I put my hand on his shoulder. He jumped under the unexpected touch but didn’t pull away. He seemed to easily accept the notion that I was invisible and yet standing right next to him. We’d talked yesterday for hours. Well, I’d talked for hours, feeding him details of my old life as a Dreg Bounty Hunter, the circumstances of my death and resurrection into the body of a woman who happened to have magical teleporting powers, and Alex’s brave and tragic desire to help me, all the way through my second “death” in a factory fire last Saturday. All in all, he was handling his newfound education with amazing aplomb.

“Those of us who survive owe it to our loved ones to make our lives count,” I said. Words I’d come to believe in more and more since the violent deaths of my former Triad partners, Jesse and Ash, two weeks ago.

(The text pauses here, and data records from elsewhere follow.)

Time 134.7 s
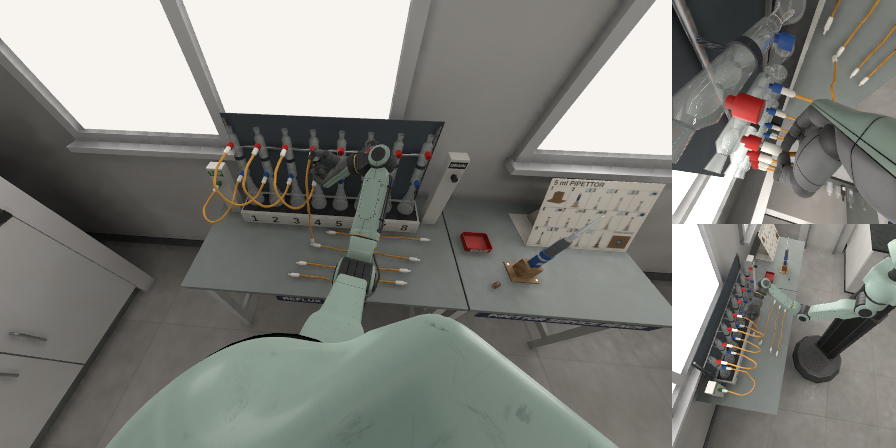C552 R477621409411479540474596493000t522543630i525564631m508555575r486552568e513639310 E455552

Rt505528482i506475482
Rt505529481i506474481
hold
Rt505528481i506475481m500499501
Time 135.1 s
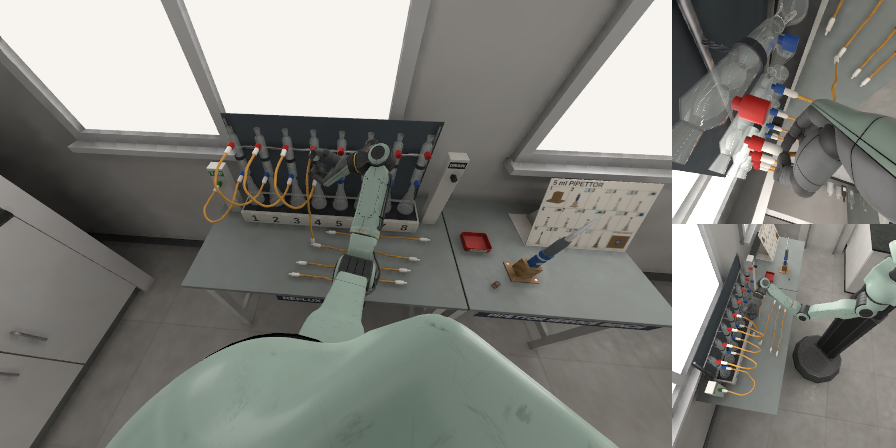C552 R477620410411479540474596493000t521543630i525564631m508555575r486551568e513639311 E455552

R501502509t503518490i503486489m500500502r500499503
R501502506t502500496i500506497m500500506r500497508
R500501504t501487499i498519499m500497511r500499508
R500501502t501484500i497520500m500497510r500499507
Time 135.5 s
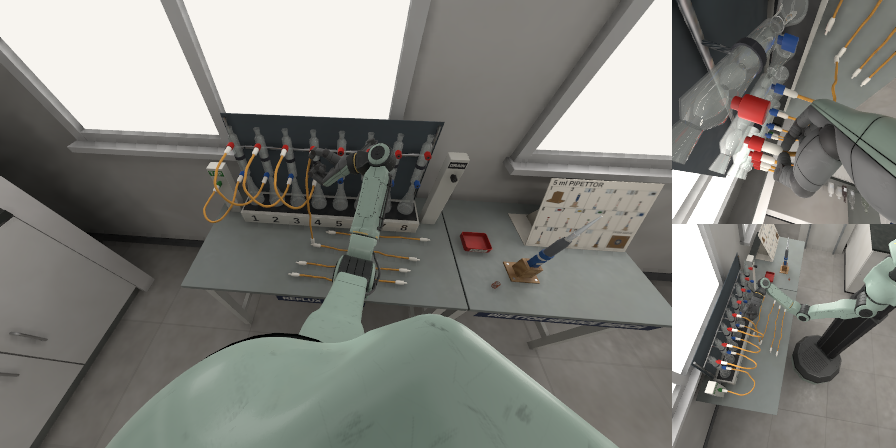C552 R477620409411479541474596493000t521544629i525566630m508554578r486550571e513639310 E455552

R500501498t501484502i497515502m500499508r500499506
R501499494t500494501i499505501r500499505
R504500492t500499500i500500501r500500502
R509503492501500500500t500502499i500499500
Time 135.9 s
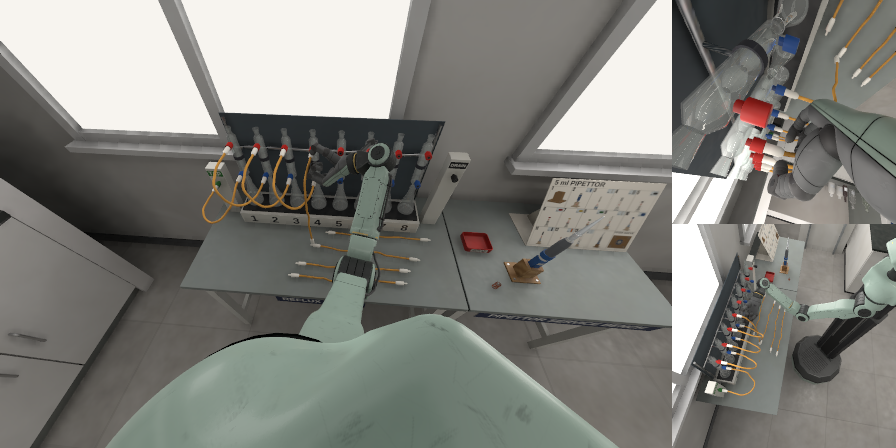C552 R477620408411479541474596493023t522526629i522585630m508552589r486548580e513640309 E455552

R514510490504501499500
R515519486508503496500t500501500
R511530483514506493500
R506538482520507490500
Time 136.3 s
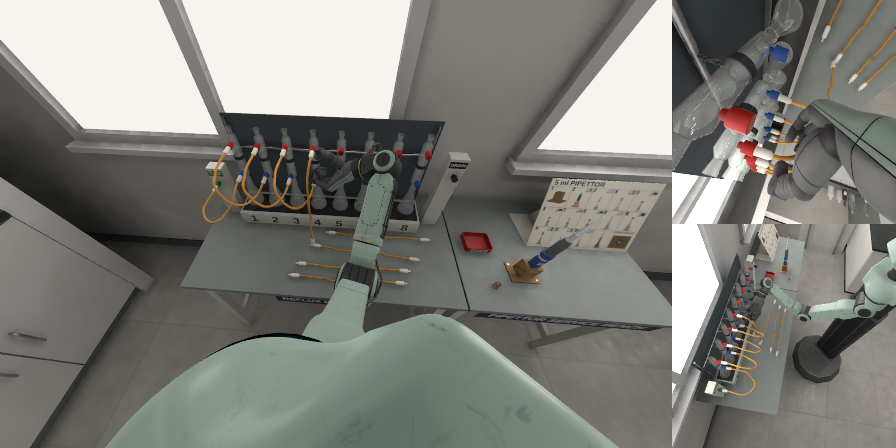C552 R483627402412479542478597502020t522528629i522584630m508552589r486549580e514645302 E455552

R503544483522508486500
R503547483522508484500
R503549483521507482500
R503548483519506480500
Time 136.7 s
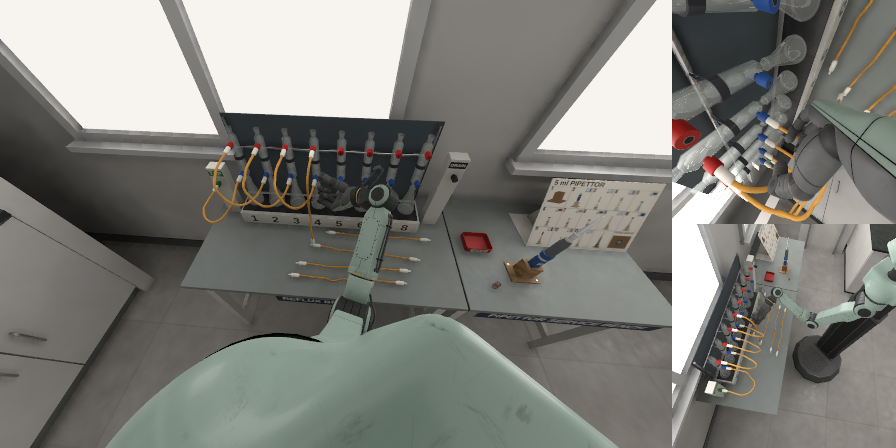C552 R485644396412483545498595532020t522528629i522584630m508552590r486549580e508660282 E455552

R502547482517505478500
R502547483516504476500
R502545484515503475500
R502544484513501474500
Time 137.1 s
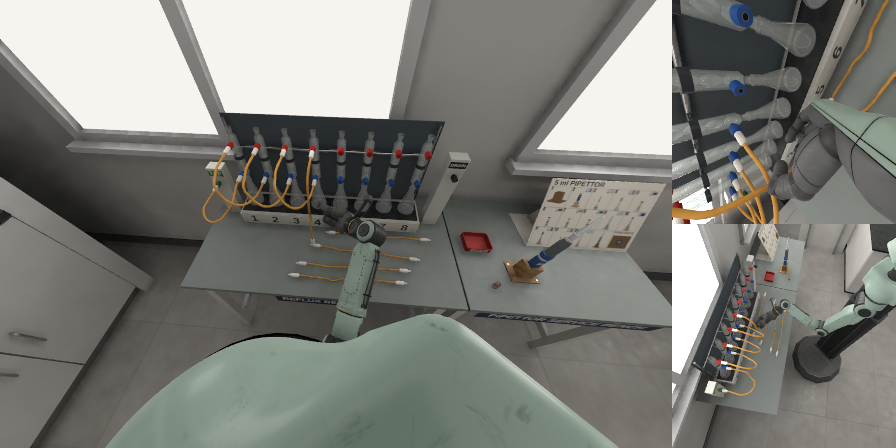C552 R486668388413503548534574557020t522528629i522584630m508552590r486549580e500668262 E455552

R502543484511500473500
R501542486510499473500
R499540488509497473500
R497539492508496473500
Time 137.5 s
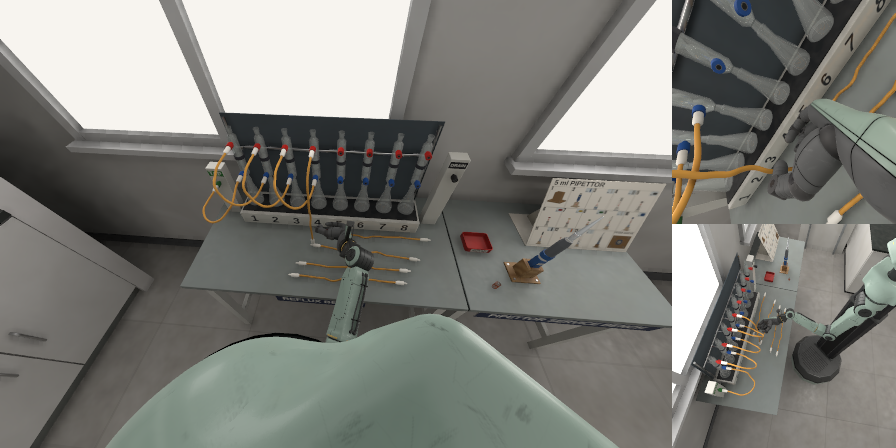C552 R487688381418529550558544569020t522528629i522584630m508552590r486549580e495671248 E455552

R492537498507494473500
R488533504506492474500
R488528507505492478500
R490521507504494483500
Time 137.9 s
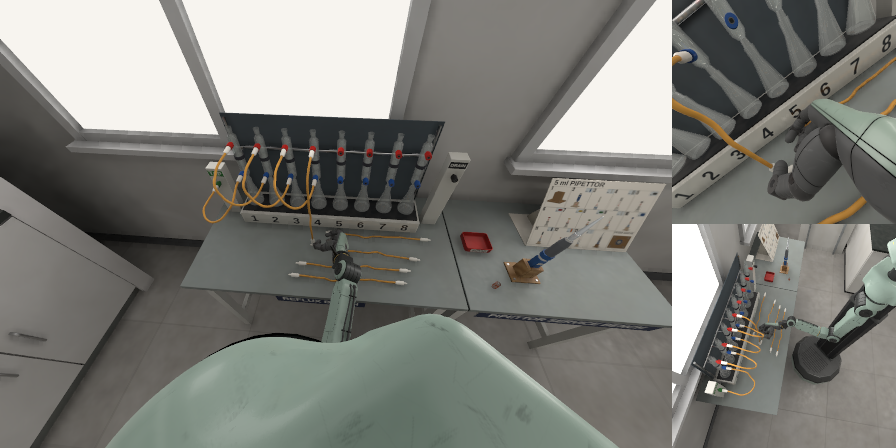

But my disembodied words didn’t sink in. I considered removing the crystal from my jeans pocket and speaking the phrase meant to reverse the magic early, before its six-hour time limit wore off. I could force Leo to look me in the eye, get him to understand why he had to keep going.

But training won out over emotion. All but five people in the world thought I was dead—burned to death in a factory fire started, on purpose, to kill me—and I couldn’t risk exposing myself. I had more enemies than allies now, and that meant preserving every advantage I could find. Being dead had worked in my favor once before.

Besides, I couldn’t possibly hope to understand Leo’s perspective. I knew much of his story—enough to realize he would never get to ask Alex’s forgiveness for past sins, and that was eating him up inside. A son had died blaming his father. No, I couldn’t relate—not to that—but perhaps Wyatt could.

Wyatt had, after all, been the unwitting pawn in the game that had killed my partners, killed me, then brought me back only to further a plot to unleash an ancient demon on the world. He’d once destroyed the life of one of his former Hunters in a misguided effort to save it, and that Hunter had returned with a vendetta that led to the deaths of sixty-four people. So many un-forgiven sins.